As actor James Urbaniak wrote when he shared the video on Twitter yesterday, “Quaint and enabling responses from a different time.”
“I apologize. I’m not that connected to that world,” Stewart added, turning more serious. “I don’t know what you’re talking about but—I can’t really answer. I don’t know what to say.”
“All I can tell you is I’ve worked with Louis for 30 years and he’s a wonderful man and person and I’ve never heard anything about this,” Stewart said before Axelrod ended the show. “We’ve all known Bill Cosby was a prick for a long time, so I don’t know what to tell you. But I didn’t know about the sexual assault, but you’re right, it’s important.”
We have reached out to a representative for Stewart about his comments and have not received a response.

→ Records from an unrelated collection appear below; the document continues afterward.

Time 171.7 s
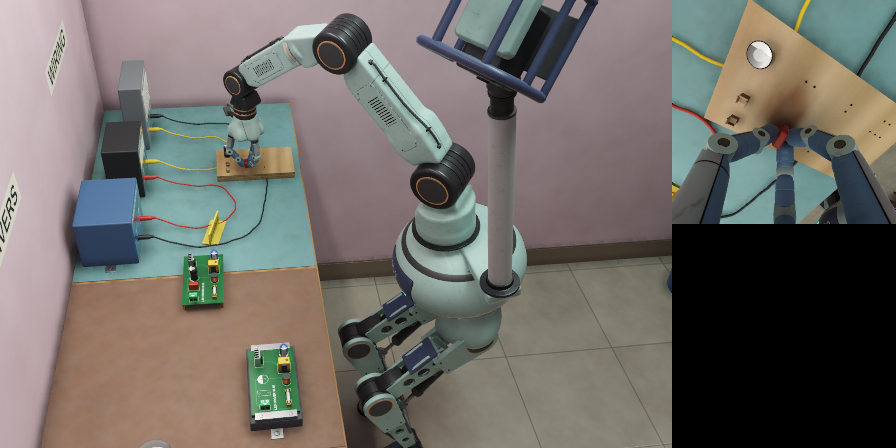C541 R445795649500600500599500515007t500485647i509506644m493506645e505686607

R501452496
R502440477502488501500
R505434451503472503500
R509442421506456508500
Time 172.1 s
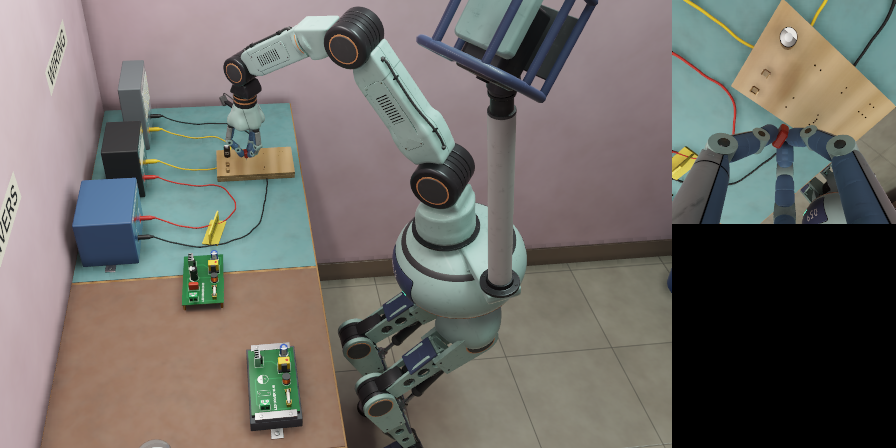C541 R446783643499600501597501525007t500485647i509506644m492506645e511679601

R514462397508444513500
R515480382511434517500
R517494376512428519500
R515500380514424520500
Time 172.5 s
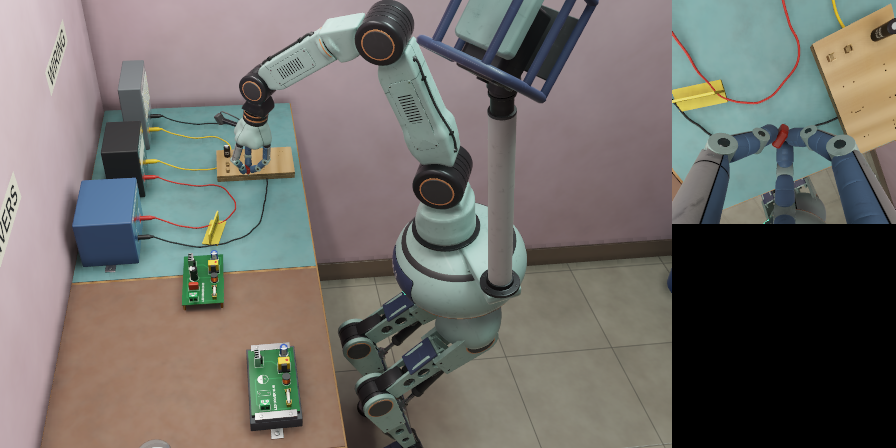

Louis C.K. has a lot of friends in the comedy world, as The Daily Beast’s Marlow Stern reported this week, Jon Stewart among them. Stephen Colbert got his big break working for C.K. on The Dana Carvey Show more than 20 years ago. He was supposed to be on The Late Show last night, but canceled at the last minute when he found out that the New York Times story was about the drop. On his show, Colbert addressed the issue, made a quick joke about it and then moved on.
Other hosts, like Conan O’Brien, who hired C.K. to write for his original Late Night show on NBC, decided not to mention it at all. This weekend, the writers at Saturday Night Live will have to decide how they handle the allegations. C.K. has hosted that show four times in the past five years, often leaving some controversy in his wake, including a bit in 2015 about pedophiles that rubbed a lot of people the wrong way, so to speak. Will they be willing to call out a man who has practically become part of their family?
Next Saturday, C.K. was scheduled to appear alongside Stewart at the live Night of Too Many Stars benefit, founded by one of his oldest friends in the comedy world, Robert Smigel. HBO has since announced that he will no longer be participating.
Will Stewart be able to avoid addressing the elephant conspicuously absent from the room on that stage? If he does, he would be wise to say he was wrong to laugh off the question about what turned out to be very real allegations about his friend.